Saturday, February 20, 2010

NEIGE ET NOIRCEUR " CREPUSCULE HIVERNAL SANS FIN SUR LES TERRES DE LA GUERRE" (Hypnotic Dirge)

Neige et Noirceur continue their campaign to completely polarize the black metal community with this epic blast of frigid monotony, replete with stark nighttime imagery (again, gorgeous) and a feeling of total numbness, the sound of physical defeat through exhaustion, the inability to continue because to go any further would constitute further existence. Consisting of three tracks, "Crepuscule..." continues down the frozen path layed out by "L'Abime..." and takes it further out into the frosty void, following an increasingly singular and enclosed vision to its only possible extreme.

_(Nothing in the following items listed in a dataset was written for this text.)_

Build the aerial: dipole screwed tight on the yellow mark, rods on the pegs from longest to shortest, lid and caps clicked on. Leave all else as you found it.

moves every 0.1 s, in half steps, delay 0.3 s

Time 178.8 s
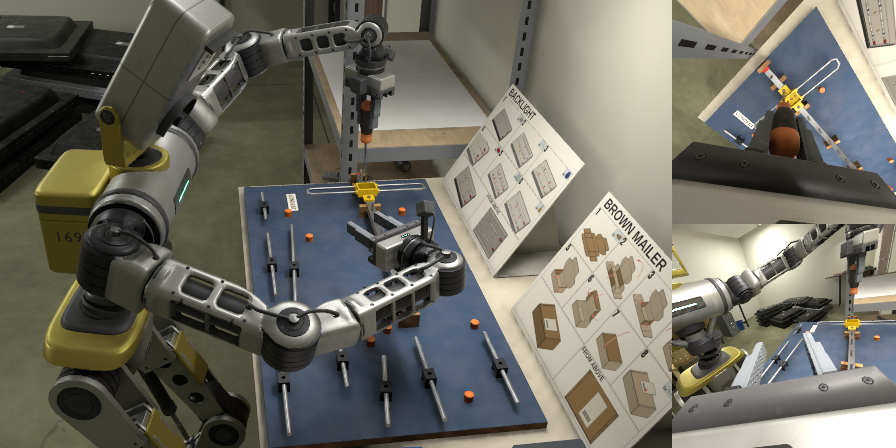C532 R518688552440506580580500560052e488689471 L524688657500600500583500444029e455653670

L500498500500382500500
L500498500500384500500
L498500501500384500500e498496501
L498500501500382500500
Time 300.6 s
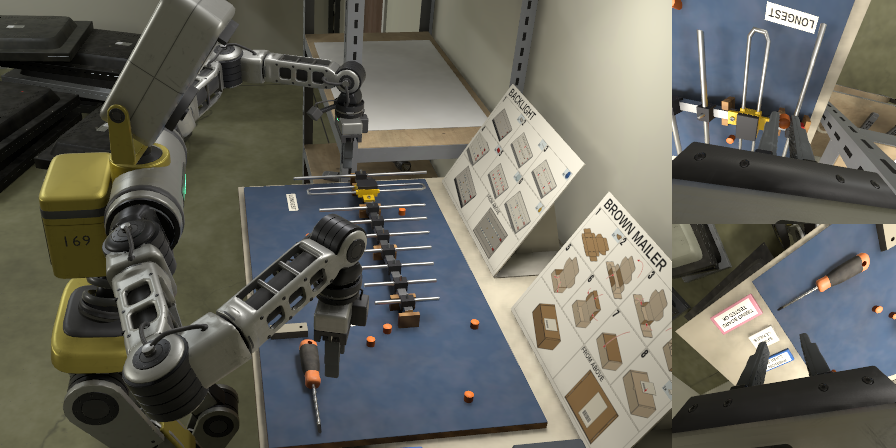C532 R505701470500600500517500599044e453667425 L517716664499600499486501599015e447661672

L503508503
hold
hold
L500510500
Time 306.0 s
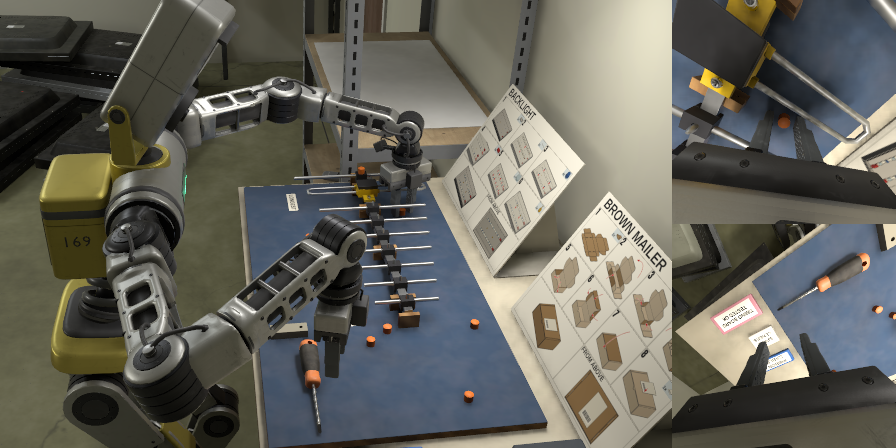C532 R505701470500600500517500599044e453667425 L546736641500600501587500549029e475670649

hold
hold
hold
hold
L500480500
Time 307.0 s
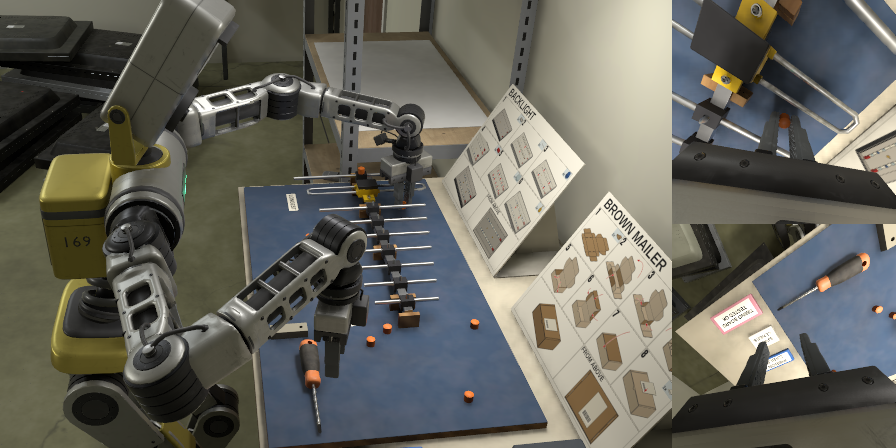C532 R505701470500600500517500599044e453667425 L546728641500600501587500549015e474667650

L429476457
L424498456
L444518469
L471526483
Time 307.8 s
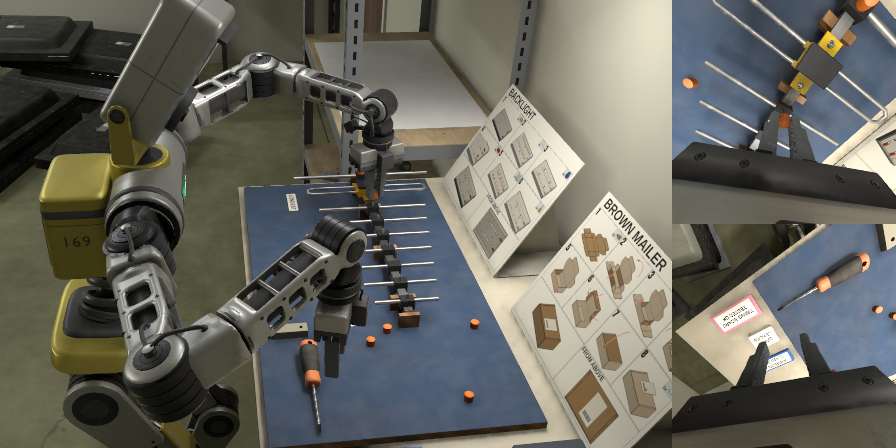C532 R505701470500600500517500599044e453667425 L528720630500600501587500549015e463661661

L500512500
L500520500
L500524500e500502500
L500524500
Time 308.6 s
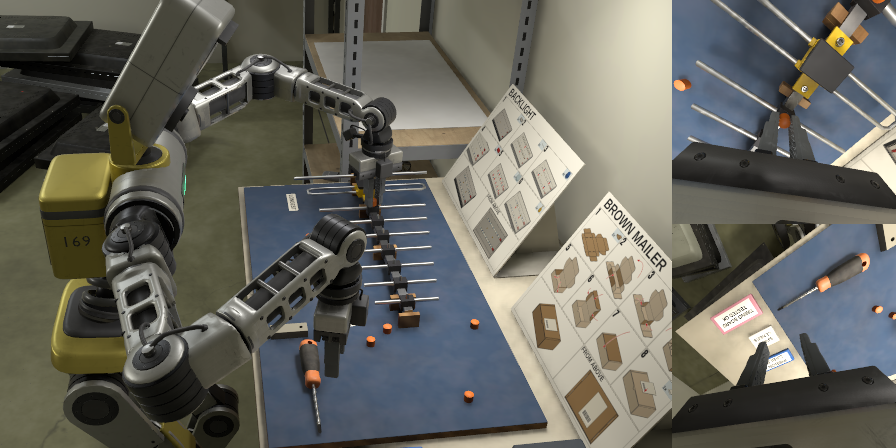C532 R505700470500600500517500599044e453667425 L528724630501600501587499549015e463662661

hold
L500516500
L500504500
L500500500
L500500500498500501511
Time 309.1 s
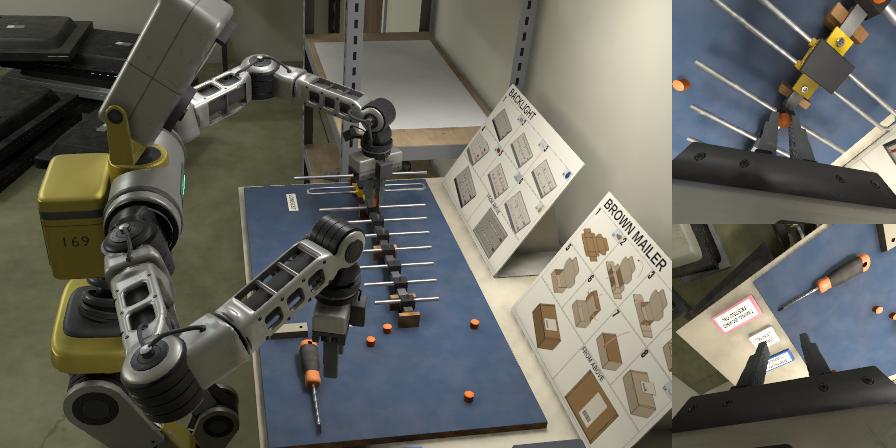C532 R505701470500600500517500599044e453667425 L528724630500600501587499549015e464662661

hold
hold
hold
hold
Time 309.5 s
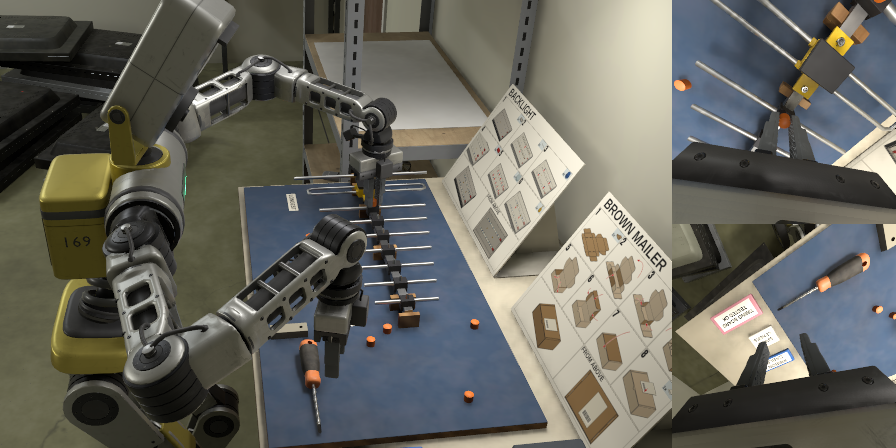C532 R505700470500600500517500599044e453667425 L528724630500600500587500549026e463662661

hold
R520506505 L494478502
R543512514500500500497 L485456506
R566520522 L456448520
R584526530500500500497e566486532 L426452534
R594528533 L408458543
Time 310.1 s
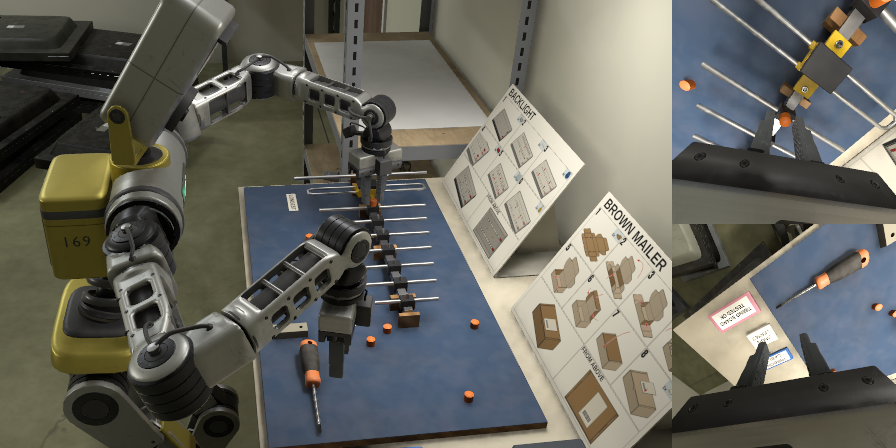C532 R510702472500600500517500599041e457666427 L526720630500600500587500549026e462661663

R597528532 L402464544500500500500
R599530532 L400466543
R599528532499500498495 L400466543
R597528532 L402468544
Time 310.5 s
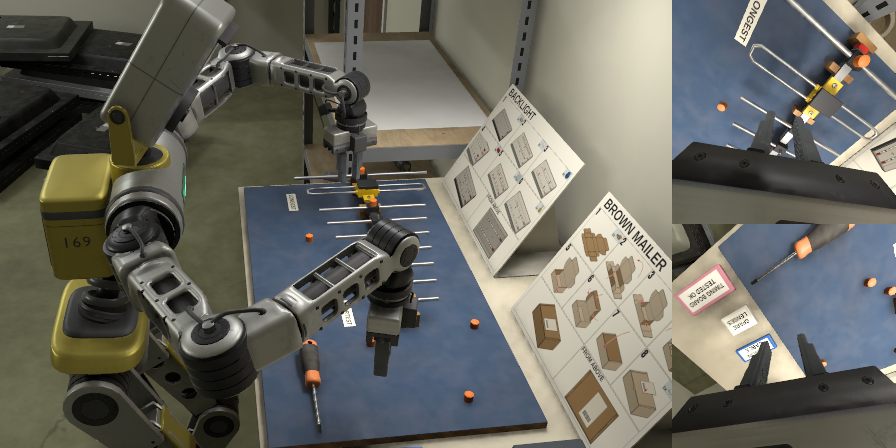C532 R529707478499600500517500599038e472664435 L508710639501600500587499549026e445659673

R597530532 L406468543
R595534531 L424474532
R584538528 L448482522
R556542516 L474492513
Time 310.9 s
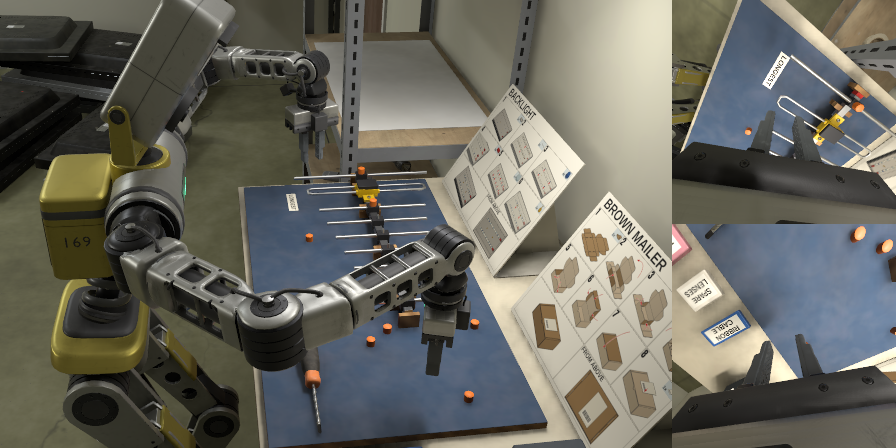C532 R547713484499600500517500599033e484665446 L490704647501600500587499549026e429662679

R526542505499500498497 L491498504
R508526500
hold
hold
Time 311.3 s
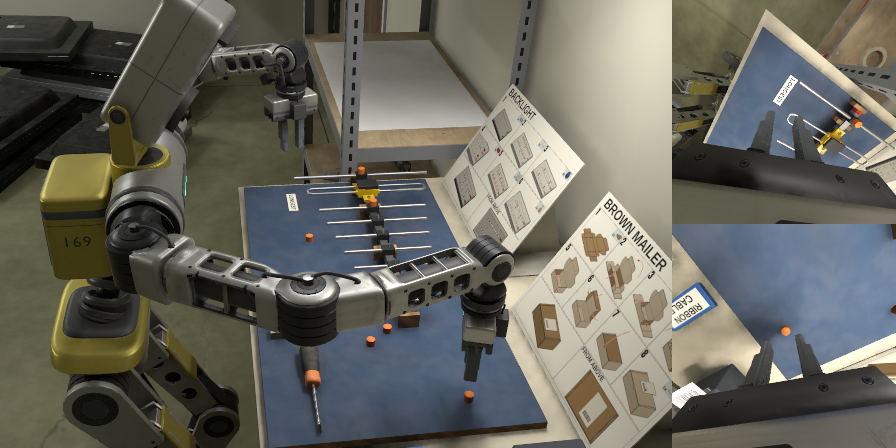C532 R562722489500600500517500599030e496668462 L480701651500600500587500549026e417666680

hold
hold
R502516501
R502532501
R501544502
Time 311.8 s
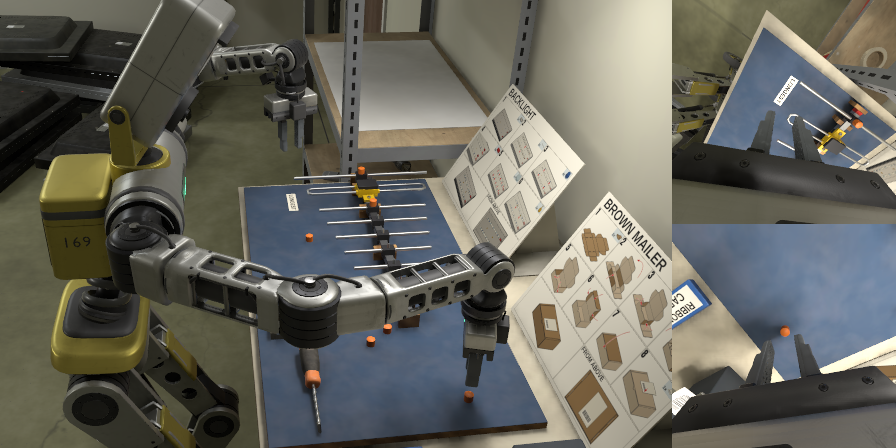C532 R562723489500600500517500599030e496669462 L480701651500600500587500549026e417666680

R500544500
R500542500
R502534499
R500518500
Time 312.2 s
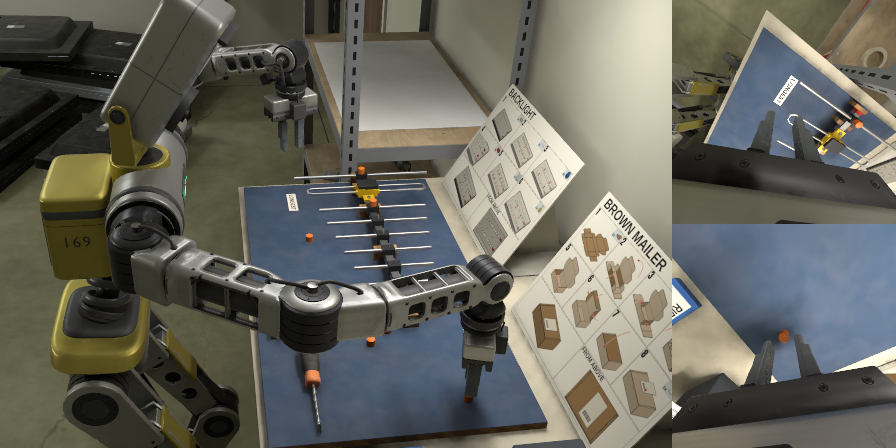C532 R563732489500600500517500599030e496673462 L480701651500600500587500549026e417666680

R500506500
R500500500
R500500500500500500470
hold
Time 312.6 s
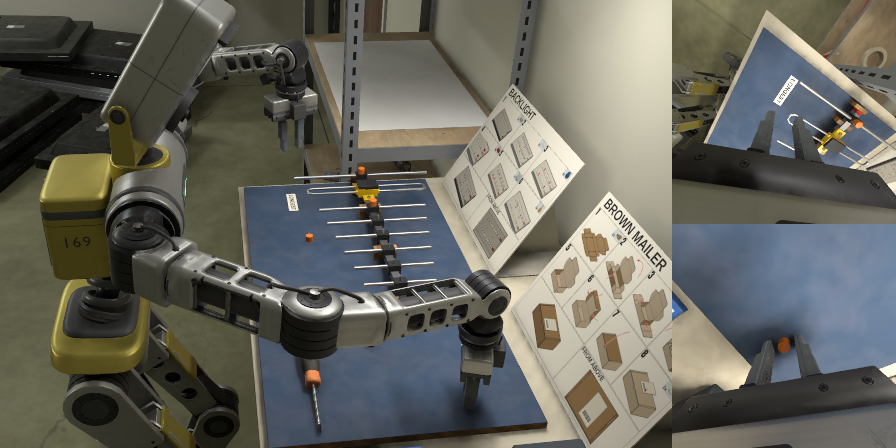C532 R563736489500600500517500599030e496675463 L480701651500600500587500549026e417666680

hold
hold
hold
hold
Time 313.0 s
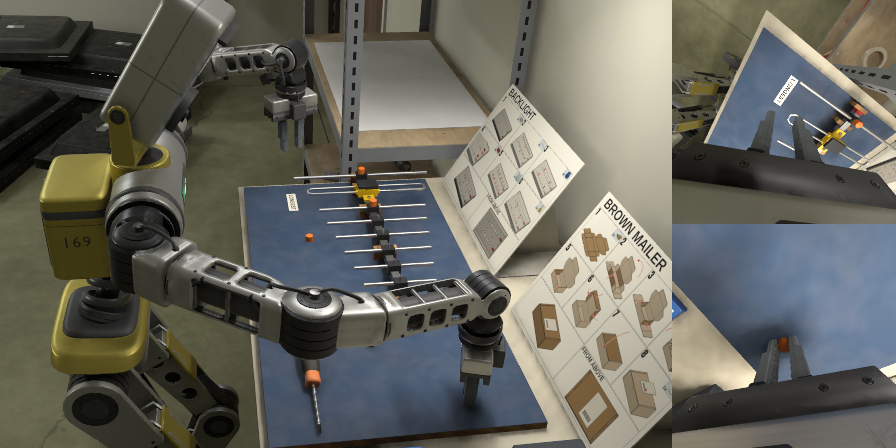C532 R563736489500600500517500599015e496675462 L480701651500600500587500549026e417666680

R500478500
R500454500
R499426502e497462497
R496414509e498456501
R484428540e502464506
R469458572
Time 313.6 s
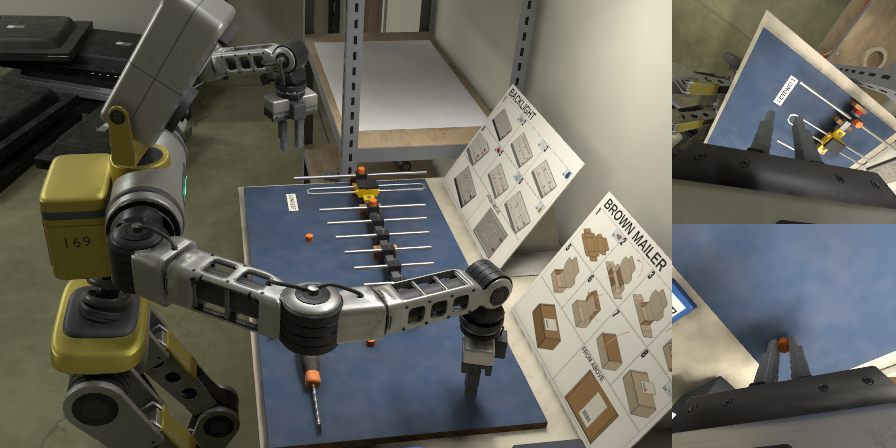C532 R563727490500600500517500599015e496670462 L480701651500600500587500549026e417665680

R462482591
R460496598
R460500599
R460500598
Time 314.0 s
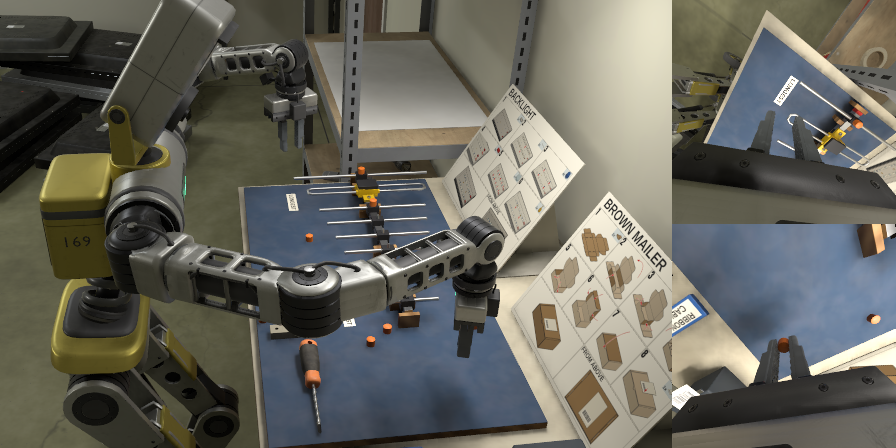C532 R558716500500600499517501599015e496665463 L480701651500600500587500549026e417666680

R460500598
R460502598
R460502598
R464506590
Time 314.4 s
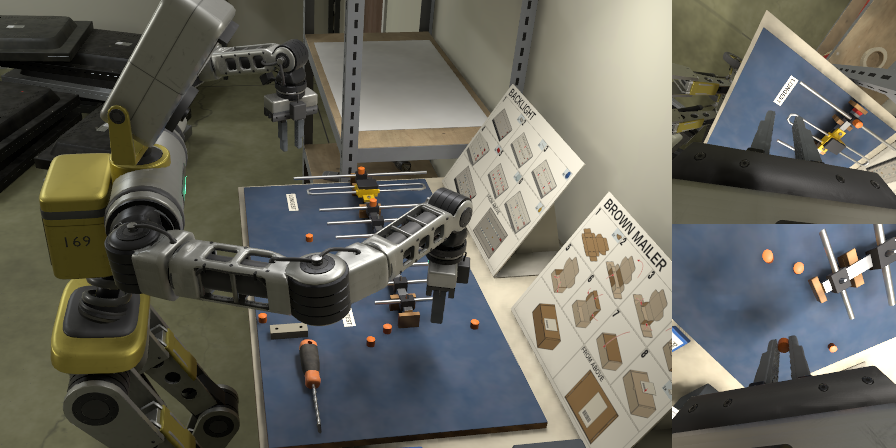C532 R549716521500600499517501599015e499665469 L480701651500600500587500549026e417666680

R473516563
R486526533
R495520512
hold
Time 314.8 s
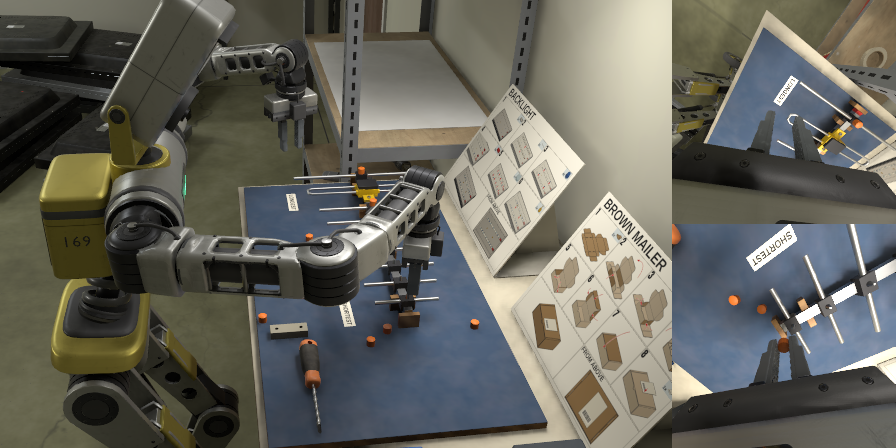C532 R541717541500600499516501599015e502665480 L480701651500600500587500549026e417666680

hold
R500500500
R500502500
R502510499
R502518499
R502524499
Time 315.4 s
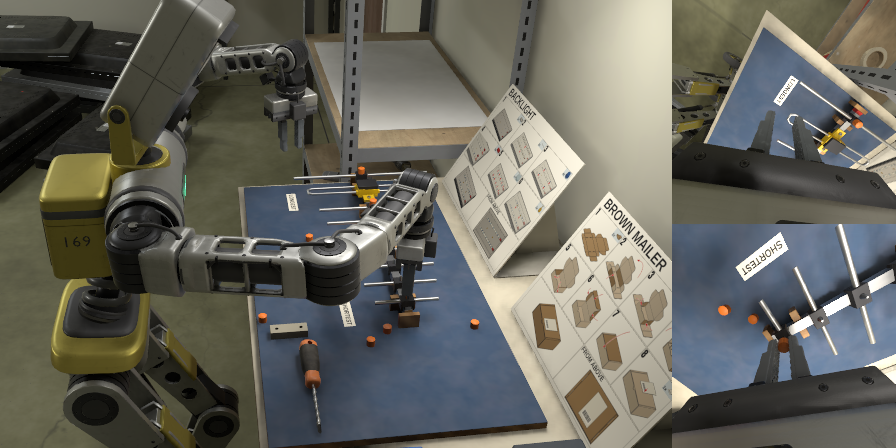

Track One is a pointlessly short expository intro made up of some glacial wind sounds rubbing against some rocky crag clanging. It only lasts about two minutes so it's barely worth mentioning-it really ONLY functions as an intro to get your head in the right place. Track Two is the meat of the album and wastes no time getting right to the vicious black metal-from the outset a molten guitar drops in and dominates for a full four minutes playing-get this-only one chord. The drum patterns change underneath but Spiritus hammers away on one chord and one rhythym and i can't help but be floored by this reversion to the true primitivism of black metal. Melody is irrelevant when there's this much attitude and aura. After that the guitars drop out and give way to more of that "abandoned winter castle" ambience, a nightmare of endless echo and howl and whispers of movement across of drafty dreary stone halls, a droning buildup to another eruption of raging guitar atavism, this time imbued with a simple repeated melody line, anxious and terse. Still only the barest illusion of an actual "riff" and another master class in black metal composition for isolationists. This structure repeats ad infinitum until the song gives out at around 26 minutes, having imploded under its own massive pretense. Track Three is entirely given over to moonlight ambience, the howling winds endlessly reverberating while chains rattle and wolves howl under a fat and waxy moon. You could be in a forest, you could be in the deepest wastes of frozen space and forgotten medieval time-it doesn't matter because they both speak to the same idea of bleak misanthropy, the absence of any living thing, the pure spirit of loneliness. This may well be one of the best studies of emptiness to grace the genre.